Keywords:  coronary artery disease; dysfunctional HDL; exercise training; high-density lipoprotein cholesterol (HDL-C)

Year:  2016        PMID: 28462120      PMCID: PMC5390423          DOI: 10.1016/j.imr.2016.07.001

Source DB:  PubMed          Journal:  Integr Med Res        ISSN: 2213-4220


Introduction

When blood cholesterol increases by 1%, the frequency of ischemic heart disease or coronary heart disease (CHD) increases by 2%. High-density lipoprotein (HDL), which is small in size and rich in proteins, is one of the lipoproteins which bind to high-density cholesterols, known as a mediator for preventing the risk of CHD. HDL is commonly regarded as an index of health status because it reduces blood clotting by stimulating the secretion of nitric oxide (NO) inside endothelial cells and prevents inflammation by inhibiting the expression of inflammatory factors of endothelial cells. Additionally, HDL prevents the oxidation of low-density lipoprotein (LDL) to limit the interaction and adsorption of monocytes and endothelial cells, while releasing cholesterol from endothelial cells via the reverse transport of cholesterol. Moreover, LDL prevents the secretion of endothelin, which is a powerful vasoconstrictor. HDL was recently reported to exert antiatherogenic effects through numerous biological mechanisms and has anti-inflammatory, antiapoptotic, and antithrombotic effects in the endothelial cells of healthy individuals.3, 4, 5, 6, 7 Although HDL prevents the oxidation of LDL under normal conditions, it causes structural alterations under pathological conditions such as oxidative stress, inflammation, and diabetes, which may reduce the antiarteriosclerotic and anti-inflammatory functions. Decreases in HDL-cholesterol (HDL-C) levels have been shown to increase the risk of coronary artery disease (CAD),8, 9 whereas increased HDL-C reduces the risk of both CAD and myocardial infarction. However, in recent clinical studies of lipid-modifying drugs, the influence was shown to be minimal. Therefore, a new approach for examining the structure and components of HDL, rather than using an HDL-C-based approach, is required. Particularly, because HDL can transform into various forms via changes in its structure and components, its antiarteriosclerotic and anti-inflammatory effects can also decrease. Therefore, studies should focus on the structure and components of HDL rather than HDL-C for the prevention and treatment of cardiovascular diseases.

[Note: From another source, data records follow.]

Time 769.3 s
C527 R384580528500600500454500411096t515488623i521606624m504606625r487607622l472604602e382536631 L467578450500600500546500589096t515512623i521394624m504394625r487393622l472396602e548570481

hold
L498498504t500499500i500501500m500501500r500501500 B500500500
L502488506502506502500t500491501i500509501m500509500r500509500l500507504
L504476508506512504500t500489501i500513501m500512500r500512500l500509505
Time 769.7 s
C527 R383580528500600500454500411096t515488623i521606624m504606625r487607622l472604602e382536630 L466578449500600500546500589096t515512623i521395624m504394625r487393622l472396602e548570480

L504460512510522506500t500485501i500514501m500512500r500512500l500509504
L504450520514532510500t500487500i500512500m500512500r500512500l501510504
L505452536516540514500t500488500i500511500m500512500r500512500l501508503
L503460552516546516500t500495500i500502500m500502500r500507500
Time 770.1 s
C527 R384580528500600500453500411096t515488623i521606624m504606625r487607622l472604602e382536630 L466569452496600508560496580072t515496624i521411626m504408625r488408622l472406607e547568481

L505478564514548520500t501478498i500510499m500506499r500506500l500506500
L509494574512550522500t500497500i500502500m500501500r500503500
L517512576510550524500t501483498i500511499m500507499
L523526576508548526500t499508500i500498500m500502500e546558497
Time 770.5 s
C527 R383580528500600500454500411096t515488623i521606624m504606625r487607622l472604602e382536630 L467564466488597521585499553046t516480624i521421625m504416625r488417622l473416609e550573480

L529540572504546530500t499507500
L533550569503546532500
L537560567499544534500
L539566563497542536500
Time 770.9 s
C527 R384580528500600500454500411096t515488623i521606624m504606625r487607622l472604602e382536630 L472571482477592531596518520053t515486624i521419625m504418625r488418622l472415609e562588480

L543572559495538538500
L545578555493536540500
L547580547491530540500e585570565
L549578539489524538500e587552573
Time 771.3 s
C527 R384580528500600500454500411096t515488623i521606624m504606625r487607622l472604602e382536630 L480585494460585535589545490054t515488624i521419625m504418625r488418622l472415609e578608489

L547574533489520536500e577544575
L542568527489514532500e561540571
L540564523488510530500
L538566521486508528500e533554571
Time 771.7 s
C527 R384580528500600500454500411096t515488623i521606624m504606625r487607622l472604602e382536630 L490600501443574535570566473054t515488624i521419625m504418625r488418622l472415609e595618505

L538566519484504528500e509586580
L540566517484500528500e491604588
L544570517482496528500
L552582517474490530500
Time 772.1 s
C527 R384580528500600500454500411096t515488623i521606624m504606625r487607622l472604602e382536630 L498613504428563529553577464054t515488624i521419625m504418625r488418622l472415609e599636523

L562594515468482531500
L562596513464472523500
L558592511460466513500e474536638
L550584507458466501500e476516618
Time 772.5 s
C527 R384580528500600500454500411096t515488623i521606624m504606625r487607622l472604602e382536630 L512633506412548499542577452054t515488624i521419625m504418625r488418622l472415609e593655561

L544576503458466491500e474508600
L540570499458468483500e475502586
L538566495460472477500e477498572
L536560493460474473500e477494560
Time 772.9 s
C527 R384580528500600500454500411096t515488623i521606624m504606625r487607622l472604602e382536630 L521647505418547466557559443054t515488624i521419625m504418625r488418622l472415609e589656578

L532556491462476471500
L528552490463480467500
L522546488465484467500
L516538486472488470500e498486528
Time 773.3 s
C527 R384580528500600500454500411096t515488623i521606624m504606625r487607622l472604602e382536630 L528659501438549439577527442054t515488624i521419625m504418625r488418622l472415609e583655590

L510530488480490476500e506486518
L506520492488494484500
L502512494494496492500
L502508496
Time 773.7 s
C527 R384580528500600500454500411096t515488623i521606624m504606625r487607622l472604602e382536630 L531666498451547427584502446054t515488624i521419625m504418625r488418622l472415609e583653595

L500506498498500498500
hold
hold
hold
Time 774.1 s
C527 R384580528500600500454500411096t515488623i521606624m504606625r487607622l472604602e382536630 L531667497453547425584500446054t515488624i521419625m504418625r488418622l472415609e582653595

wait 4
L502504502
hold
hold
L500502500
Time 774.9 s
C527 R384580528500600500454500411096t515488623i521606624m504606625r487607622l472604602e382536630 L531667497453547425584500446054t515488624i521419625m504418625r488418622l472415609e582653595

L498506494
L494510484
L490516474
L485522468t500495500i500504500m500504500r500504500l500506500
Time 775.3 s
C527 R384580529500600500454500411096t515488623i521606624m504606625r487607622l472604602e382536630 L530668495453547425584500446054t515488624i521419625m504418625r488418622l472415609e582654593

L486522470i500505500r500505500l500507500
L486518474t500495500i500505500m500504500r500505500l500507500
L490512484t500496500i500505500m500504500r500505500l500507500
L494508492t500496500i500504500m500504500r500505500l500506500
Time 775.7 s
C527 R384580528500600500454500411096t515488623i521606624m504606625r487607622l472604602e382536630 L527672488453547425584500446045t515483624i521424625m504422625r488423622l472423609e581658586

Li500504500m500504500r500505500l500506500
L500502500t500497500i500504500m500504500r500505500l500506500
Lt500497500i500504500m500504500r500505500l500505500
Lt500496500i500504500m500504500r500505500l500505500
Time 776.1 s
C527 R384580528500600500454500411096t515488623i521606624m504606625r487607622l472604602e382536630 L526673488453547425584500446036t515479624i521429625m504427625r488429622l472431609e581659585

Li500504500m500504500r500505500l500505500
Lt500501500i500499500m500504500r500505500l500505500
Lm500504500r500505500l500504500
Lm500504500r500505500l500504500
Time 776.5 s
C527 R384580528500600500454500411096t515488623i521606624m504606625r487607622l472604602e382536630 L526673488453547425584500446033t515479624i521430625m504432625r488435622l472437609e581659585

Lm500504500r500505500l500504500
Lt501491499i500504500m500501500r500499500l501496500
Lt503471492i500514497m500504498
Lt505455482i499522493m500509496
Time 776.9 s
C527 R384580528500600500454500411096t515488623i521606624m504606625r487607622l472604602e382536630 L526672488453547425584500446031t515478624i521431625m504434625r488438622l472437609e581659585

Function of HDL-C: reverse cholesterol transport

HDL-C plays an important role in the homeostasis of total cholesterol. This can be achieved through a mechanism known as reverse cholesterol transport (RCT), by which HDL-C can prevent the occurrence of arteriosclerosis. RCT removes surplus cholesterol from macrophages on the artery walls and discharges it out of the body after transport to the liver, thereby suppressing atherosclerotic carotid stenosis. As RCT is the only mechanism removing surplus cholesterol inside the body, the maintenance of an appropriate HDL-C-concentration as well as its function are essential for preventing cardiovasculocerebral diseases. The basic unit of HDL particles is apolipoprotein A1 (ApoA-1), which is a lipoprotein containing nearly no lipid. ApoA-1 is synthesized in the liver and gastrointestinal tract and secreted into the plasma. Through the action of ATP-binding cassettes transporter A1, which is a membrane protein present in peripheral tissue, intracellular cholesterol is transported to ApoA-1 to form HDL. Free cholesterol on the surface of HDL is then esterified by lecithin cholesterol acyltransferase (LCAT), and the cholesterol ester moves towards the heart to form HDL3, which eventually forms small spheres. HDL3 then binds to large amounts of cholesterol via the action of LCAT and various other serum factors, which combine to form larger HDL2. HDL2, which binds cholesterol ester (CE), reacts with ApoB lipoproteins (very low-density lipoprotein, intermediate-density lipoprotein, LDL, chylomicrons, etc.) and transfers cholesterol ester via the action of cholesteryl ester transfer protein, obtaining neutral lipids in exchange. HDL2, which contains large amounts of neutral lipids, is then reconverted into HDL3 after the removal of cholesterol through the action of scavenger receptor class B type I or is disintegrated by hepatic lipase.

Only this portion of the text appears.